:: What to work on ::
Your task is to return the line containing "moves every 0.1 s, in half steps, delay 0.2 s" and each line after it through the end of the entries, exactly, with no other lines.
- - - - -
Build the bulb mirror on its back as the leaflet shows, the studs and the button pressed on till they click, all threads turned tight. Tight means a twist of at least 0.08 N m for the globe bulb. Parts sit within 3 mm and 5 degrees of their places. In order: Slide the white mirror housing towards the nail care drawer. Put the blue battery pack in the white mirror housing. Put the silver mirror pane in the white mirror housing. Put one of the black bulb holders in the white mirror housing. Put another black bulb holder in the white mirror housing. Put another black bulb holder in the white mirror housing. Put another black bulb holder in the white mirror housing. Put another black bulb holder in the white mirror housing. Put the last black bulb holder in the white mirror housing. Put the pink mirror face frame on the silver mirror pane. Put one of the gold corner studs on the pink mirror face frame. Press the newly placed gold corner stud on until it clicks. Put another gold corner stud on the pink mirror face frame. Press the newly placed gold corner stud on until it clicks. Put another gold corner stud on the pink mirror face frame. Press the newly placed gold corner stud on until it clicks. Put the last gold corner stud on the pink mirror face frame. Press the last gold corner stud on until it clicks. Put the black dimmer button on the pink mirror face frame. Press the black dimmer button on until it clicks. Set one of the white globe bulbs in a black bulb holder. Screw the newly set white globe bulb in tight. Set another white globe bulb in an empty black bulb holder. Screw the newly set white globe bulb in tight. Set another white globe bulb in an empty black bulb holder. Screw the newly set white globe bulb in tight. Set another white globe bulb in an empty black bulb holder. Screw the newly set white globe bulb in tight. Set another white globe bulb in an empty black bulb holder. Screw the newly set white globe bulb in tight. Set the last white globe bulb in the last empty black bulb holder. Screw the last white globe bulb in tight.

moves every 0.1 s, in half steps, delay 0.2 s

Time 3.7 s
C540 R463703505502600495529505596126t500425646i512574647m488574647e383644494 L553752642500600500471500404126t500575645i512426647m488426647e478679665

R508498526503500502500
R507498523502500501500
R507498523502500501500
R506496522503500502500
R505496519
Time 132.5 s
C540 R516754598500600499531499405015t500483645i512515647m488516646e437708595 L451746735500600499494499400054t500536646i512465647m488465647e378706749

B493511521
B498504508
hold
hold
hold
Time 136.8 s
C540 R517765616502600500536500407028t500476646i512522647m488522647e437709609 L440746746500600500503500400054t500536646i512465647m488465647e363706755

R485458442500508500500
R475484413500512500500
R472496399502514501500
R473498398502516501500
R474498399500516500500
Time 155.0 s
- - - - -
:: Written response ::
moves every 0.1 s, in half steps, delay 0.2 s

Time 3.7 s
C540 R463703505502600495529505596126t500425646i512574647m488574647e383644494 L553752642500600500471500404126t500575645i512426647m488426647e478679665

R508498526503500502500
R507498523502500501500
R507498523502500501500
R506496522503500502500
R505496519
Time 132.5 s
C540 R516754598500600499531499405015t500483645i512515647m488516646e437708595 L451746735500600499494499400054t500536646i512465647m488465647e378706749

B493511521
B498504508
hold
hold
hold
Time 136.8 s
C540 R517765616502600500536500407028t500476646i512522647m488522647e437709609 L440746746500600500503500400054t500536646i512465647m488465647e363706755

R485458442500508500500
R475484413500512500500
R472496399502514501500
R473498398502516501500
R474498399500516500500
Time 155.0 s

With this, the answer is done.